Dass diese Abwärtsfahrten nicht zu unterschätzen sind, zeigt sich beim Blick in die vergangenen Jahre: Nach den Hochpunkten im Dezember 2017 und Oktober 2021 ging es jeweils um 70 bis 75 Prozent nach unten. Anleger könnten daher gut beraten sein, sich bei Bitcoin-Investments an erfahrene Vermögensprofis zu wenden. Vetter und Ahrens empfehlen aus mehreren Gründen, auf börsennotierte und besicherte Bitcoin-Zertifikate zu setzen.

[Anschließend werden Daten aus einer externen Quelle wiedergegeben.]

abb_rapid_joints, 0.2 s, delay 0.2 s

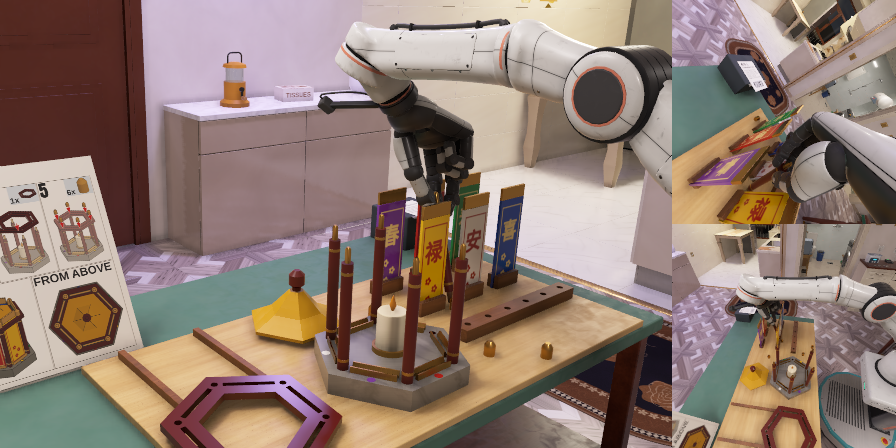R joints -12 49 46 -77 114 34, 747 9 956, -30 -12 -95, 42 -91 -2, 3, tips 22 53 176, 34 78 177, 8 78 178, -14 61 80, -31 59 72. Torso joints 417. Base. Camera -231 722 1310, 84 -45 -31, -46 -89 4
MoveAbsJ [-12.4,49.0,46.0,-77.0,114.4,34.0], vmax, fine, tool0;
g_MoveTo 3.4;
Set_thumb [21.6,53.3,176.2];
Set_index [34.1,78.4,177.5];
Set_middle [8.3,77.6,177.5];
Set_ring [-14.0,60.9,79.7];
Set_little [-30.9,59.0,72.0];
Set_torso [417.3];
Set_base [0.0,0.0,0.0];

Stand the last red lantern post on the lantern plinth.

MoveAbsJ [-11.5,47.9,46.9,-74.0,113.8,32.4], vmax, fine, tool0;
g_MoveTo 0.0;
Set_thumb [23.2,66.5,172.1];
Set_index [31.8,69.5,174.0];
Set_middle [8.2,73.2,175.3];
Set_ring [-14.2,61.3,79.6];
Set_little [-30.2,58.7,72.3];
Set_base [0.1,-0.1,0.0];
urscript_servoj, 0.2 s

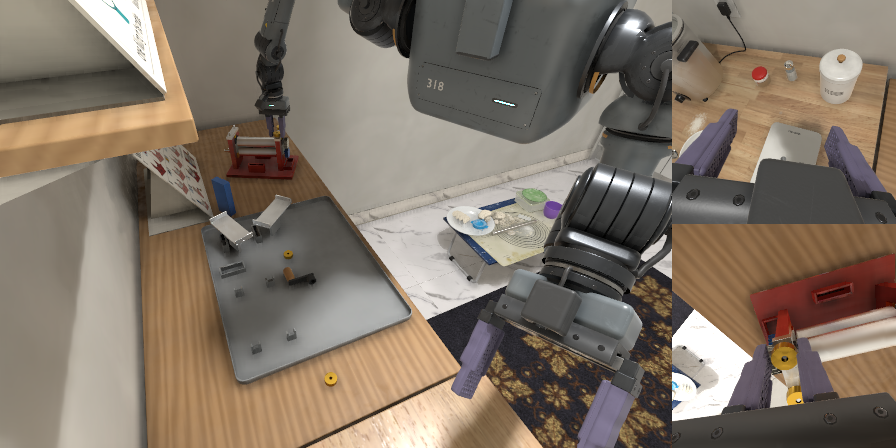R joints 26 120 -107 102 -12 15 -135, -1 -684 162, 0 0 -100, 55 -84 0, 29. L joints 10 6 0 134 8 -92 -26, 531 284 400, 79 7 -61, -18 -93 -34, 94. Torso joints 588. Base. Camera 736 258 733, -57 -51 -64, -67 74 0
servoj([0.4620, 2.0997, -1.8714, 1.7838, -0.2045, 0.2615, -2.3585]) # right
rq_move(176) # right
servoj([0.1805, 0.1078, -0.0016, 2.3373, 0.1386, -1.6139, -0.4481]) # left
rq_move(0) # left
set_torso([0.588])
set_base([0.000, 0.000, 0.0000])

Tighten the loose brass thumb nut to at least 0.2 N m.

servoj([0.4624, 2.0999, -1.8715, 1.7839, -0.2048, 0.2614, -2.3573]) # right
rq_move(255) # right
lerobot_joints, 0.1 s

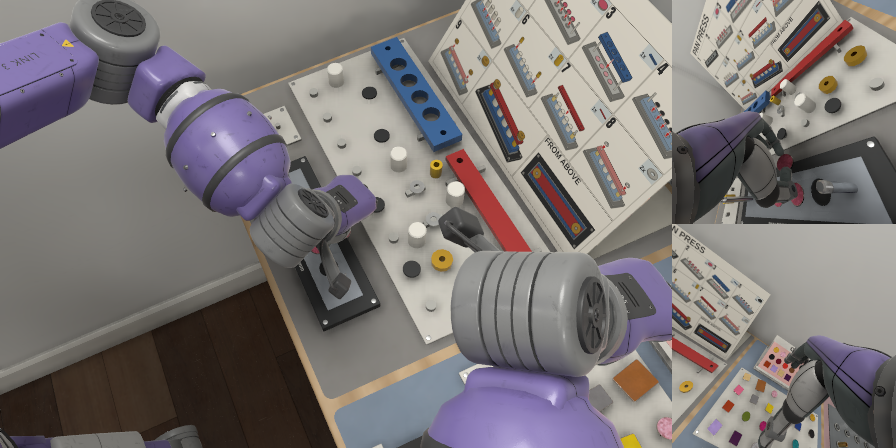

Fünf wichtige Begriffe rund um Blockchain, Wallet & Co.
Blockchain:
Das Datenbanksystem der Blockchain bewahrt Informationen in einer Weise auf, die es sehr erschwert, dieses System zu ändern oder zu hacken. Dabei werden die getätigten Transaktionen mit einer unveränderlichen kryptografischen Signatur (Hash) aufgezeichnet. Die Blockchain speichert diese Transaktionen so auf, wie sie zeitlich erfolgt sind und schafft so eine nachprüfbare Historie. Dadurch wird die nachträgliche Manipulation von Daten verhindert.Coins und Tokens:
Coins wie auch Tokens ermöglichen Zahlungen und können getauscht werden. Coins sind jedoch eigenständige Kryptowährungen, die keine zusätzliche Plattform benötigen, weil sie über eine eigene Blockchain verfügen – so wie etwa Bitcoin oder Ethereum. Tokens setzen auf einer bereits bestehenden Blockchain auf und nutzen deren Technologie für die eigenen Anwendungen.Mining:
Bei Kryptowährungen, die auf dem sogenannten Proof-of-Work-Mechanismus basieren, werden neue Transaktionen mit Hilfe eines Konsensmechanismus bestätigt, der sehr viel Rechenleistung benötigt. Dieser Prozess ist als „Mining“ (Schürfen) bekannt. Neue Coins werden geschürft, indem die am Mining beteiligten Computer Rechenaufgaben lösen. Um das richtige Ergebnis zu finden, braucht es in aller Regel etliche Runden des Ratens und Überprüfens. Als Belohnung für gelöste Aufgaben werden neue Coins der jeweiligen Kryptowährung ausgegeben.Smart Contracts:
Smart Contracts sind digitale Programmcodes, die auf einer Blockchain ausgeführt werden. Sie automatisieren Transaktionen oder komplexe Vereinbarungen derart, dass sie die rechtsgültige Ausfertigung eines Vertrags technisch garantiert. Eine menschliche Vermittlerpartei wird in diesem Fall nicht mehr benötigt. Smart Contracts stoßen auch Arbeitsabläufe (Workflows) an, die weitere Aktionen nach dem Schema „Wenn …, dann …“ auslösen.Wallet:
Wer Bitcoin & Co. direkt verwalten möchte, braucht eine Wallet. Dabei handelt es sich um einen Speicherort für Adressen sowie Öffentliche oder Private Schlüssel. Die Wallet enthält also die Zugangsdaten für den Zugriff auf die Coins bzw. Tokens, die auf der Blockchain liegen. Ein Wallet-Typ sind „Hot Wallets“, bei denen die Zugangsdaten online gespeichert werden. Dadurch ist die Wallet stets mit dem Internet verbunden, was sie zum Ziel für Cyber-Kriminelle machen kann. „Cold Wallets“ sind Speichermedien wie USB-Sticks oder Festplatten, die nicht mit dem Web verbunden ist. Geht eine Wallet ohne Back-up verloren, sind die Coins bzw. Tokens verloren.